Defendant appeals the trial court’s judgment sentencing him to a term of not to exceed two years upon his jury conviction of violating §§ 321.560 and 321.561, The Code. These sections proscribe operating a motor vehicle after being convicted as an habitual traffic offender. Defendant contends (1) the trial court abused its discretion in sentencing him, and (2) was in error in the procedure employed in sentencing. We affirm the trial court.
The facts leading up to defendant’s conviction are not in dispute. Code section 321.555 defines an habitual offender. Section 321.560 provides alternative periods during which habitual offenders shall not be licensed to drive in this state. Section 321.561 provides:
“It shall be unlawful for any person convicted as an habitual offender to operate any motor vehicle in this state during the period of time specified in section 321.560. Any person guilty of violating the provisions of this section shall upon conviction be punished by imprisonment in the penitentiary for not more than two years and not*544withstanding the provisions of section 687.2 [defines a felony as a public offense which may be punished by imprisonment in the penitentiary, men’s reformatory or women’s reformatory], such conviction shall constitute a misdemeanor and not a felony.”
Following defendant’s conviction the trial judge ordered the department of Black Hawk County court services to make a pre-sentence investigation. The presentence investigation report was considered by the trial court in deciding defendant’s sentence.
I. We have discussed the scope of our review of criminal sentences in a number of recent cases including State v. Peckenschneider, 236 N.W.2d 334 (Iowa 1975):
* * It remains for the trial court to determine * * * whether the convicted person receives an indeterminate prison sentence or jail sentence or fine or some combination of such punishments. Section 789.15, The Code. Under § 793.18, The Code, we have retained authority to reduce the punishment thus imposed but not to determine the length to be served under an indeterminate sentence.

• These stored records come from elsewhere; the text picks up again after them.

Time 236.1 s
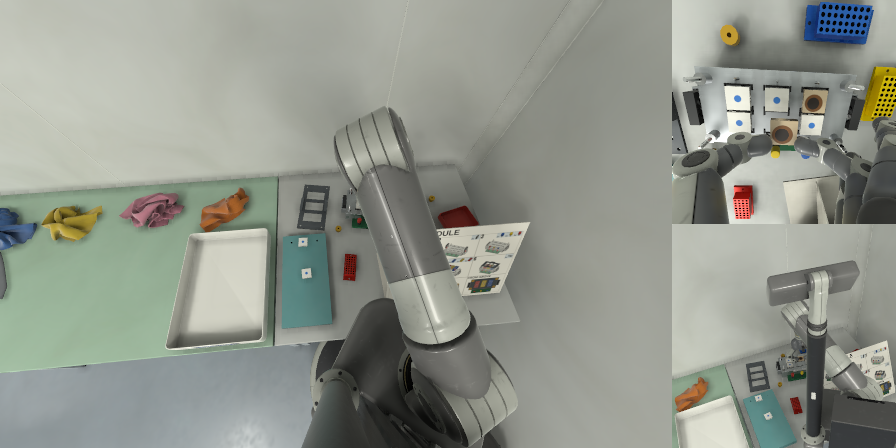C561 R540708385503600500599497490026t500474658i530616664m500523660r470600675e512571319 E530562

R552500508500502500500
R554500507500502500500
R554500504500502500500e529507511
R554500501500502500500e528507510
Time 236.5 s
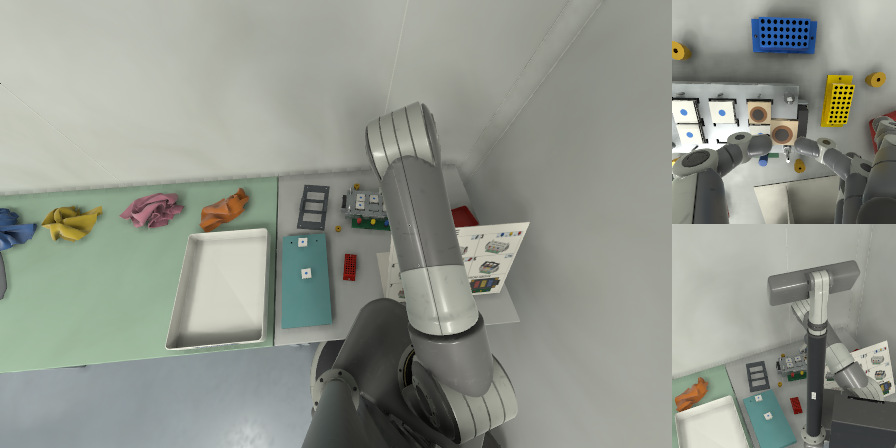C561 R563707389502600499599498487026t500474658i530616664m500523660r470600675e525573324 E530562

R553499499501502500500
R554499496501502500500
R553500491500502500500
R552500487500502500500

“In a long line of cases we have consistently said the determination of whether to sentence a defendant to jail or assess a fine rather than sentencing him to imprisonment in the penitentiary is addressed to the sound discretion of the trial court. (Authorities). These cases also note the trial court has similar discretion on the question of probation.” Peckenschneider, supra, 236 N.W.2d at 347-348. See also State v. Smith, 244 N.W.2d 325, 326 (Iowa 1976); State v. Hutchison, 243 N.W.2d 560, 561 (Iowa 1976).
We find no abuse of the trial court’s discretion. Defendant’s long record of traffic violations and numerous juvenile offenses indicate he was the sort of motor vehicle driver the legislature had in mind when this statutory offense was created and the punishment therefor prescribed.
Defendant asks us to interpret § 321.561 in such a way as to call for much closer scrutiny of trial court sentencing for this offense than for other offenses. He notes a misdemeanant under this section is to be punished in the same manner as a felon. This punishment was however prescribed specifically by the legislature. We believe the legislative purpose -is clear. There is nothing to indicate the legislature intended for violators of this section to be singled out for greater sentencing protection. See State v. Randall, 258 N.W.2d 359 (Iowa 1977). Defendant’s contention is without merit.
II. Defendant also argues the violators of this offense could be denied safeguards such as a presentence investigation, the right of allocution, notification of the right to appeal, (and notification of other rights upon a guilty plea). These complaints are of course “borrowed.” Here a presentence investigation was ordered and utilized. All defendant’s procedural rights were carefully guarded and accorded him. Defendant himself suffered no injury or prejudice and cannot be heard to complain because he can conjecture that other persons might. Cf. City of Des Moines v. Lavigne, 257 N.W.2d 485, 488 (Iowa 1977).
Defendant also suggests we adopt for this offense the views expressed by our minority in Peckensehneider, supra. This we decline to do.
As both defendant’s contentions are without merit the judgment of the trial court is hereby affirmed.
AFFIRMED.
All Justices concur except REYNOLD-SON, J., who concurs in the result.